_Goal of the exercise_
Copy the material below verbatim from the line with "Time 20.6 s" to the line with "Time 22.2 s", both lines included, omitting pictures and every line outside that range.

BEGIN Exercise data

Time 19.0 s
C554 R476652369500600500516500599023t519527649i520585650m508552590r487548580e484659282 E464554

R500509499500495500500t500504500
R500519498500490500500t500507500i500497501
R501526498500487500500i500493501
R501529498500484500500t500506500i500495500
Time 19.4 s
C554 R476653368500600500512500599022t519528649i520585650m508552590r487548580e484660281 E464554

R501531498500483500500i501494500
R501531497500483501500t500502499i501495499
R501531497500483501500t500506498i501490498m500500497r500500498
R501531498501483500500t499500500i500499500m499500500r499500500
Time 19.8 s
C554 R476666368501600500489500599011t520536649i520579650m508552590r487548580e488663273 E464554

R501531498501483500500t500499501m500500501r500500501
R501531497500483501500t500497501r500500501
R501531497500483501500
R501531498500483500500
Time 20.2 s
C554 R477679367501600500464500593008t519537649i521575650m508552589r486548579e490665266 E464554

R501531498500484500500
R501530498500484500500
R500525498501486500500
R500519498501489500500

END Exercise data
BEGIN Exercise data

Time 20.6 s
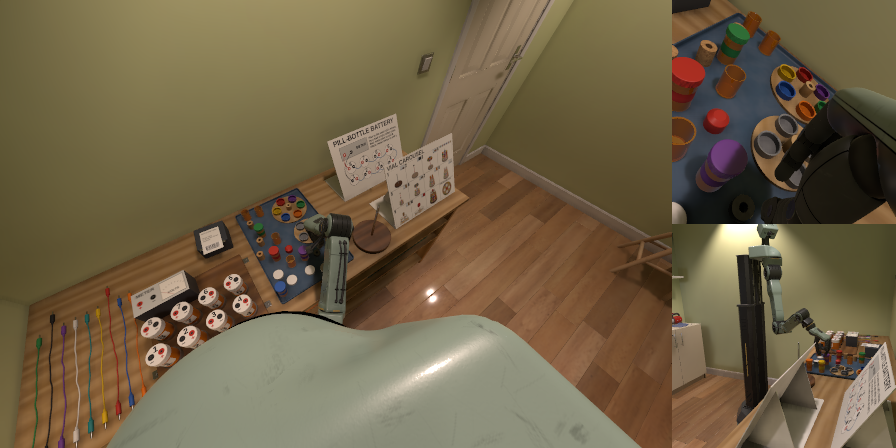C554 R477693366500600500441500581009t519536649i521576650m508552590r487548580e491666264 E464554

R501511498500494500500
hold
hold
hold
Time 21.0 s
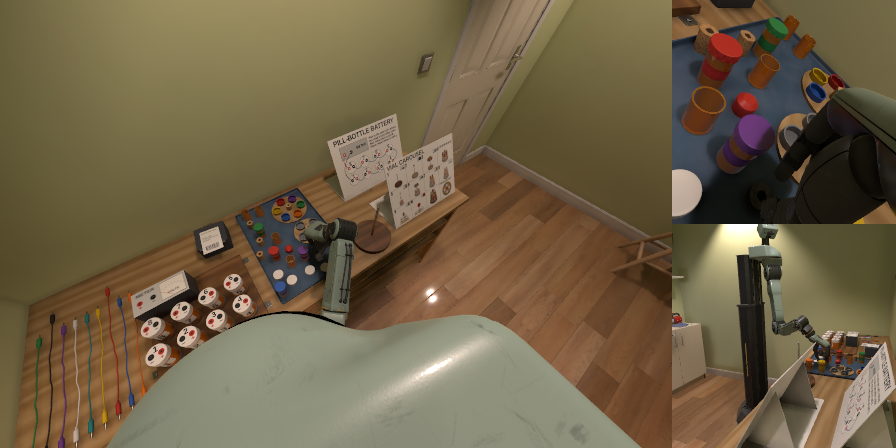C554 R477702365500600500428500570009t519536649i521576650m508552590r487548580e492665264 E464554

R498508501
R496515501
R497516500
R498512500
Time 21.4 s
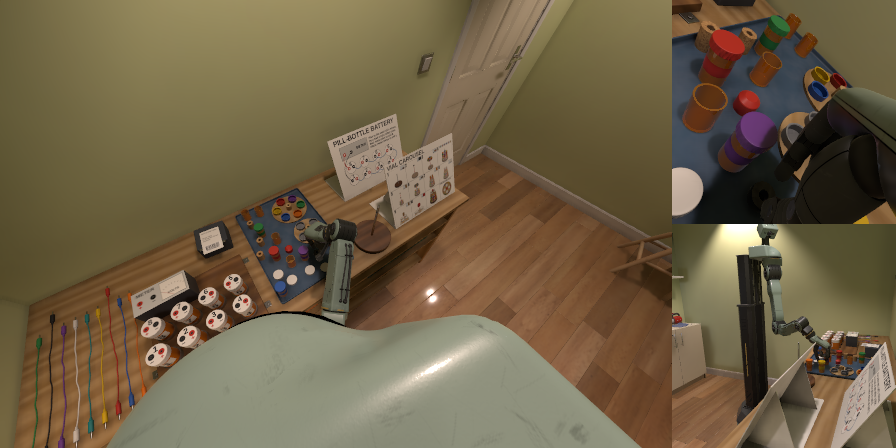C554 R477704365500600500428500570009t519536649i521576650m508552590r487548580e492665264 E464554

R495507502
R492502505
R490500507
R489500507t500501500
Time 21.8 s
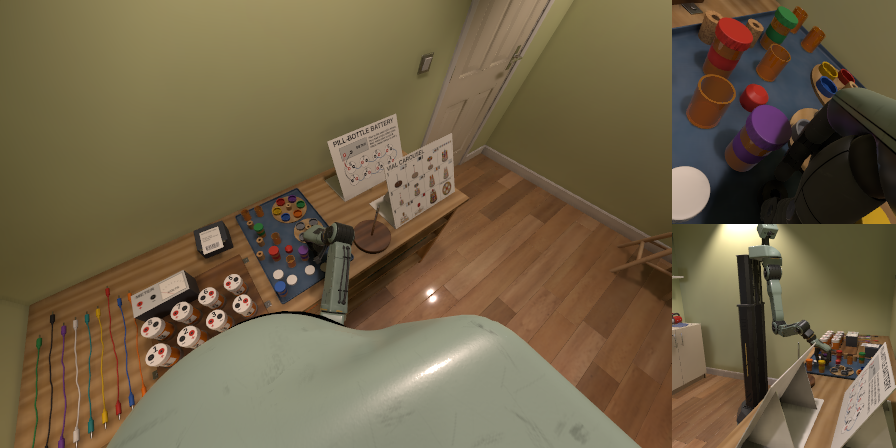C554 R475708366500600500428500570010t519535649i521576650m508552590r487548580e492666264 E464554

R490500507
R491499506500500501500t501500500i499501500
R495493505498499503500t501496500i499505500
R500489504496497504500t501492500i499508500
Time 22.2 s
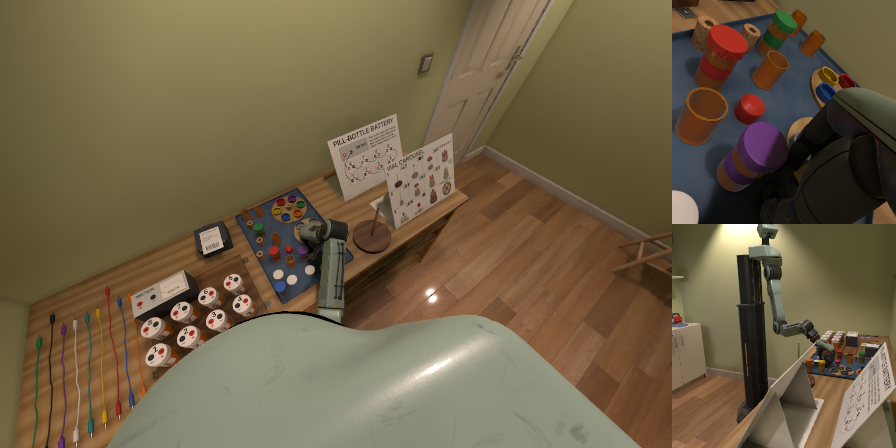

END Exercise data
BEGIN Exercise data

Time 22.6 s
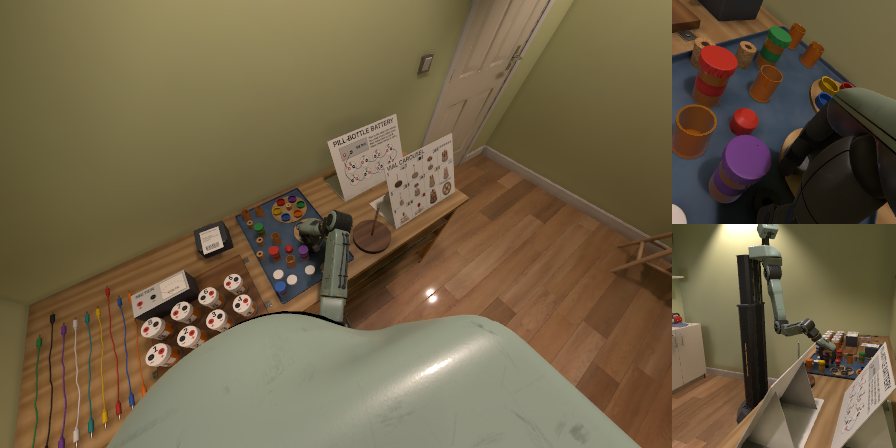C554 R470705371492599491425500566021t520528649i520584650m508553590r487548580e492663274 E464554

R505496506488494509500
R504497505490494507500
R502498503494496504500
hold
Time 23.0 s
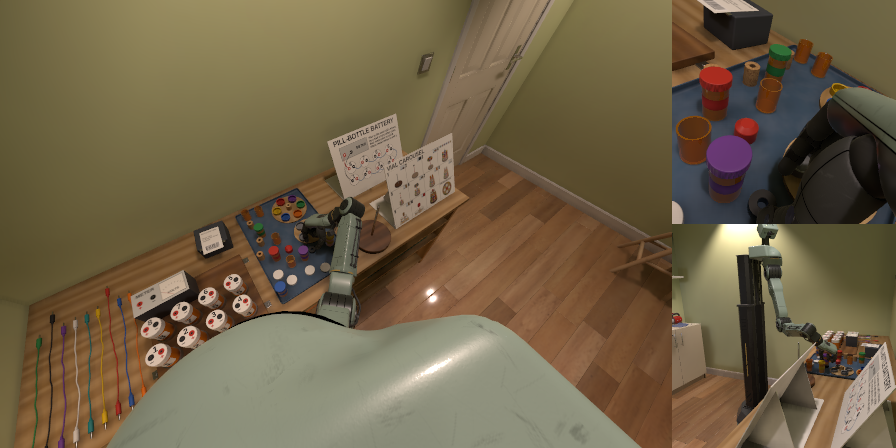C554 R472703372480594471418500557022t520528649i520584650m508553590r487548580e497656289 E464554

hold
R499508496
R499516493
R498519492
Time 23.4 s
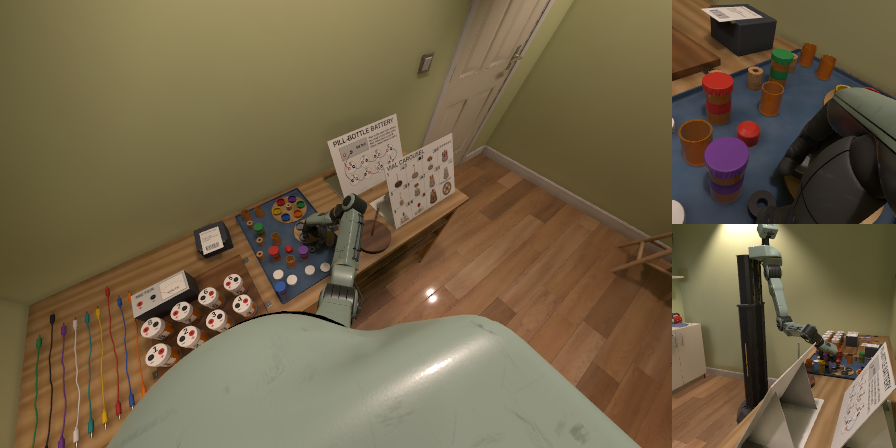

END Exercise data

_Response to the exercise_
Time 20.6 s
C554 R477693366500600500441500581009t519536649i521576650m508552590r487548580e491666264 E464554

R501511498500494500500
hold
hold
hold
Time 21.0 s
C554 R477702365500600500428500570009t519536649i521576650m508552590r487548580e492665264 E464554

R498508501
R496515501
R497516500
R498512500
Time 21.4 s
C554 R477704365500600500428500570009t519536649i521576650m508552590r487548580e492665264 E464554

R495507502
R492502505
R490500507
R489500507t500501500
Time 21.8 s
C554 R475708366500600500428500570010t519535649i521576650m508552590r487548580e492666264 E464554

R490500507
R491499506500500501500t501500500i499501500
R495493505498499503500t501496500i499505500
R500489504496497504500t501492500i499508500
Time 22.2 s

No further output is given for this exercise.